Do I plan to create flight deck simulations to test pilot responses to utilize their reactions as part of my safety case demonstration of compliance? Then these simulations need to be described in detail in the plan.
Am I developing software to monitor or control different systems? Then not only does the software development need to be in the plan, but I need to establish how safety-critical the software functions are (design assurance level).
I need to write an additional set of plans for managing the software development and have the development plan audited by the authority before I even start the functional specification writing, followed by coding.

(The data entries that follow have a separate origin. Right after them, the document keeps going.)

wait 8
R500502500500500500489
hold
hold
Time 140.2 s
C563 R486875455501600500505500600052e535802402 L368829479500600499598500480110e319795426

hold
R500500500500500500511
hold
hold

Complex software generation and integration are one of the most closely regulated and hardest aspects of modern aircraft development — just see the leaked May FAA letter to Boeing on the 777-9’s Type Inspection Authorization (TIA). Insufficient maturity and the difficulty of change control for the 777X’s central software architecture called “Common Core System” (CCS) were cited as the basis to delay the entire program’s certification flight testing.

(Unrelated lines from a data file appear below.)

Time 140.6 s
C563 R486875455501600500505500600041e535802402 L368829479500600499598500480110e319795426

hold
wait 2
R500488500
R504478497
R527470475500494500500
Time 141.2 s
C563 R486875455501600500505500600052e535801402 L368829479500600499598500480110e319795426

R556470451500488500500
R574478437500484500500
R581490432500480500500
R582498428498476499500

Preventing this type of delay starts during this planning phase and continues throughout development and testing.
When we sum it all together, it’s not uncommon for the project (“the applicant”) to have to generate tens of thousands of “demonstrations of compliance” evidence items that are gathered in thousands of documents to receive a Type Certificate.
These compliance documents map verification data for a component, system, or part of the product to a specific regulation. Our generated compliance evidence items during the project then verify we are compliant.

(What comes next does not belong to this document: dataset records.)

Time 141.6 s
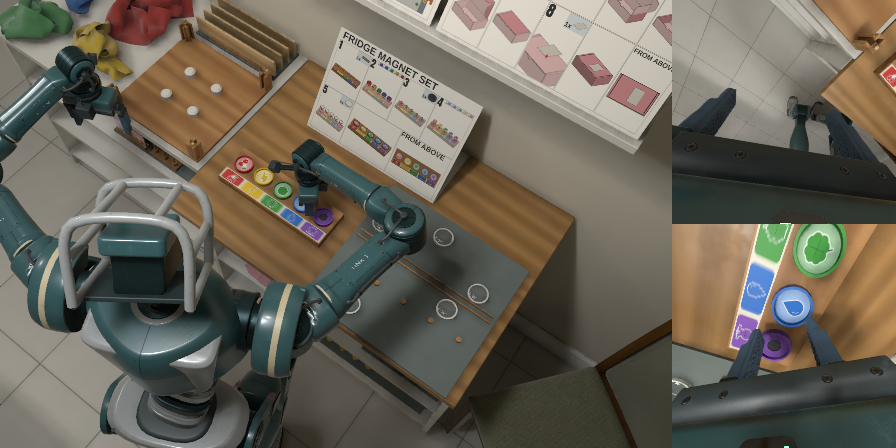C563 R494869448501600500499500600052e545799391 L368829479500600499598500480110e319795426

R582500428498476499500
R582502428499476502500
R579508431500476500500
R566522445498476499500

Even our smaller project under Part 23 can expect to make thousands of these compliance evidence pieces gathered in hundreds of documents, and all of them must be planned out during this phase, and the approach we take in each case agreed with our regulator.
To make our project successful, we will need to focus on three things during this effort:
It is essential during this phase that we identify all activities, especially testing activities, we need to do to reach Type Certificate. Late discoveries can come with large program impacts from unbooked test facilities, insufficient purchasing of test articles, or undesigned test equipment.
One of the famous examples of missed testing came from the space side of the industry when NASA failed to conduct sufficient lens alignment testing before the launch of the Hubble telescope, resulting in a $250 million in orbit repair mission.
Testing is expensive. Finding efficient methods to demonstrate compliance is a big cost lever. Maybe a supplier has previously approved data on their parts we can show is valid and applicable for our product without new testing.
Maybe we can select a less ideal material for our design, but it is eligible for an “equivalency campaign.” In this, we establish the design values (allowed stress levels, margins, fatigue assumptions…) based on the previous acceptance data of this material, saving us nine months of testing and allowing us to have access to accepted design values earlier in the program.
It is also crucial during this phase to consider how we manage cost vs. schedule risk. The more substantiation activities we propose to do, the less risk we miss something. The more aggressive we are with the use of simulation, analysis, etc., instead of testing, the more time and money we can save, but all must be agreed upon by the regulator.
And the more novel our approach to saving time and money with, e.g., simulation instead of actual tests, the longer it can take to get an agreement from the regulator. It means we have a program time-use uncertainty for longer.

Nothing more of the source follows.